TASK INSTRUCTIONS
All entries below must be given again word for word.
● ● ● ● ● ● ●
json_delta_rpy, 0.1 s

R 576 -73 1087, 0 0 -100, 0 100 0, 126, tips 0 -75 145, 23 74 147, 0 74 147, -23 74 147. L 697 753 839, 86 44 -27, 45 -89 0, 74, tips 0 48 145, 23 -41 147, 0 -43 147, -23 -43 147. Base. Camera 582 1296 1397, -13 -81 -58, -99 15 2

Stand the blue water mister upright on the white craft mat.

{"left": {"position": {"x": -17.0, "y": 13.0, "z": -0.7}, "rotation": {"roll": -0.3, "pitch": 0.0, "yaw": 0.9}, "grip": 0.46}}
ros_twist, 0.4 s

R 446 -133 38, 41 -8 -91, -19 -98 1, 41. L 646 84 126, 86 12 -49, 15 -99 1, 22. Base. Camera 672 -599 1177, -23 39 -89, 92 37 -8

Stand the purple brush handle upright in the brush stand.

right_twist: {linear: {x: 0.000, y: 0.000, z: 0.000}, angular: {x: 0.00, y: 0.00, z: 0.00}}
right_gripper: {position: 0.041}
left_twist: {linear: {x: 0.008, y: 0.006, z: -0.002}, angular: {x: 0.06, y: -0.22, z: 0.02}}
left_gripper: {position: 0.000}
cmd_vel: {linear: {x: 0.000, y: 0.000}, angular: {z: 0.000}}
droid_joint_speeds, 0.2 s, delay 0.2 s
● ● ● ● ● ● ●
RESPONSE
json_delta_rpy, 0.1 s

R 576 -73 1087, 0 0 -100, 0 100 0, 126, tips 0 -75 145, 23 74 147, 0 74 147, -23 74 147. L 697 753 839, 86 44 -27, 45 -89 0, 74, tips 0 48 145, 23 -41 147, 0 -43 147, -23 -43 147. Base. Camera 582 1296 1397, -13 -81 -58, -99 15 2

Stand the blue water mister upright on the white craft mat.

{"left": {"position": {"x": -17.0, "y": 13.0, "z": -0.7}, "rotation": {"roll": -0.3, "pitch": 0.0, "yaw": 0.9}, "grip": 0.46}}
ros_twist, 0.4 s

R 446 -133 38, 41 -8 -91, -19 -98 1, 41. L 646 84 126, 86 12 -49, 15 -99 1, 22. Base. Camera 672 -599 1177, -23 39 -89, 92 37 -8

Stand the purple brush handle upright in the brush stand.

right_twist: {linear: {x: 0.000, y: 0.000, z: 0.000}, angular: {x: 0.00, y: 0.00, z: 0.00}}
right_gripper: {position: 0.041}
left_twist: {linear: {x: 0.008, y: 0.006, z: -0.002}, angular: {x: 0.06, y: -0.22, z: 0.02}}
left_gripper: {position: 0.000}
cmd_vel: {linear: {x: 0.000, y: 0.000}, angular: {z: 0.000}}
droid_joint_speeds, 0.2 s, delay 0.2 s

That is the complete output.